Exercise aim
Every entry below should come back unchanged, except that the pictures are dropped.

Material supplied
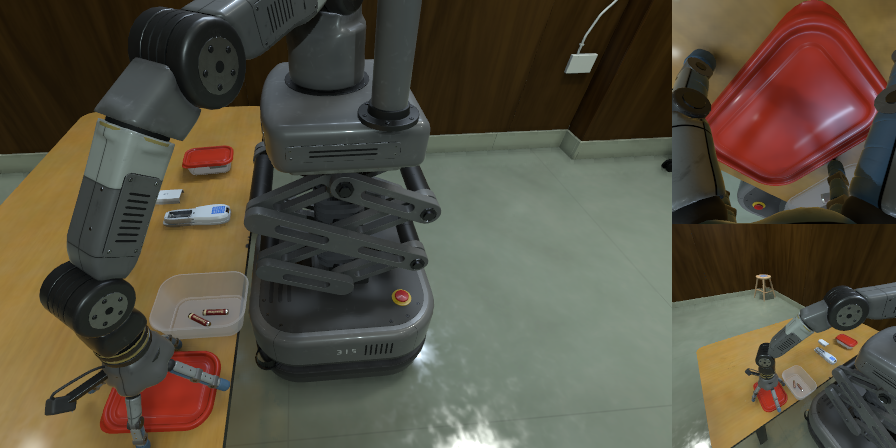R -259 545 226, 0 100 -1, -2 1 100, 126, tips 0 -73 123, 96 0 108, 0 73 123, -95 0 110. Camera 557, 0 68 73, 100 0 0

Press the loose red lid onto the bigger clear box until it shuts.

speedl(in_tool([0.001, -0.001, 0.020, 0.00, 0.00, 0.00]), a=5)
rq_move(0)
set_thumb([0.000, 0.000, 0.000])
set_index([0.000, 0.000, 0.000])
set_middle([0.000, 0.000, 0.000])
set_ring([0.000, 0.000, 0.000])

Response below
R -259 545 226, 0 100 -1, -2 1 100, 126, tips 0 -73 123, 96 0 108, 0 73 123, -95 0 110. Camera 557, 0 68 73, 100 0 0

Press the loose red lid onto the bigger clear box until it shuts.

speedl(in_tool([0.001, -0.001, 0.020, 0.00, 0.00, 0.00]), a=5)
rq_move(0)
set_thumb([0.000, 0.000, 0.000])
set_index([0.000, 0.000, 0.000])
set_middle([0.000, 0.000, 0.000])
set_ring([0.000, 0.000, 0.000])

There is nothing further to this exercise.